Pick the perfect type for baking, melting, or nibbling.

Types of Chocolate

Mmm, we all know that rich, melt-in-the-mouth quality of good chocolate. That taste sensation comes from chocolate with a high percentage of cocoa butter. Chocolate can vary in quality, of course. Lower-quality chocolate includes other fats, which raise the product's melting point, and offer a less distinct flavor.

Here's a quick guide to help you choose the perfect chocolate.

    Baking Chocolate--best for cooking and baking.

    Also called bitter or unsweetened chocolate, this type is hardened cocoa solids and cocoa butter with no added sugar. Since its taste is astringent, it's used primarily as a baking ingredient. Unsweetened chocolate contains 50 to 58 percent cocoa butter by weight. 

    Bittersweet Chocolate--best for baking, cooking, and eating.

    Bittersweet chocolate is the darkest of all eating chocolates. It must contain at least 35 percent chocolate liquor. Bittersweet chocolate has a more pronounced chocolate taste because of its higher concentration of chocolate liquor and less sugar. Some premium bittersweet chocolate can have a cocoa butter and cocoa solid content of 70 percent or higher. It can be used in cooking and baking, as well as eaten for a treat.

    Semisweet and Sweet Chocolate--best for baking, cooking, and eating.

    Semisweet and sweet chocolate are similar to bittersweet but have a higher percentage of sugar and thus a sweeter taste. Their required chocolate liquor content is lower, averaging between 15 to 35 percent. Both kinds can also be used for cooking, as well as eaten as candy. Semisweet chocolate can usually be interchanged with bittersweet chocolate.

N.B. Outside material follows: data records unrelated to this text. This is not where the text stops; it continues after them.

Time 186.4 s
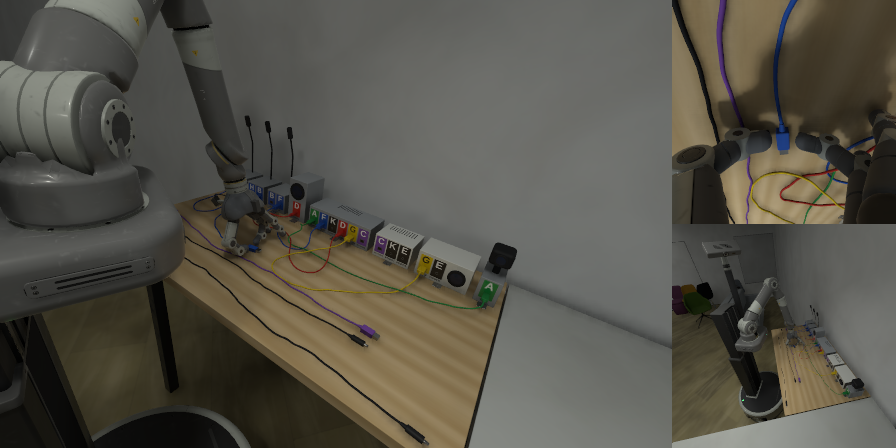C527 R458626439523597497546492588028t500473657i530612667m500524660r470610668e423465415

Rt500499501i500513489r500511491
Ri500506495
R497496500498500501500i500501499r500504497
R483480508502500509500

    Milk Chocolate--best for eating.

    Milk chocolate creates the sweet, creamy taste found in candy bars. Milk chocolate contains at least 12 percent dry milk solids and 10 percent chocolate liquor along with sugar and added cocoa butter.

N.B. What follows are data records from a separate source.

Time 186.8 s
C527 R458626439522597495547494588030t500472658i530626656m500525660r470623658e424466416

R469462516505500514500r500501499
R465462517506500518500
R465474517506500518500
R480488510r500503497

    Although milk chocolate is generally not used in baking or cooking--as its delicate flavor is easily overwhelmed by other ingredients--it's still the chocolate of choice for most Americans, preferred over dark or semisweet varieties by two to one.

    White Chocolate--best for baking, cooking, and eating.

    This variety is not "true" chocolate, since it contains no chocolate solids. However, it contains cocoa butter, the vegetable fat that gives chocolate its snap and luscious mouthfeel. When the cocoa butter is replaced with other, less expensive fats, it's no longer white chocolate: it's referred to as Almond Bark or confectioners' coating.

    Couverture--best for baking and confections.

    A glossy form of chocolate used by professional pastry chefs and chocolatiers, this chocolate contains a minimum of 32 percent cocoa butter, which allows it to flow more easily when it's melted and tempered. You'll find this type of higher-grade chocolate in professional pastry and cake supply shops, as well as high-end groceries and online. Both dark and milk chocolate couvertures are available.

    Cocoa Powder--best for baking and beverages.

    When most of the cocoa butter is removed from chocolate liquor, a dense cake forms. This is then ground into powder containing 10 to 22 percent cocoa butter. "Dutched" or Dutch Process cocoa is cocoa powder treated with an alkalizing agent such as baking soda to make it darker, less bitter, and more soluble in liquids.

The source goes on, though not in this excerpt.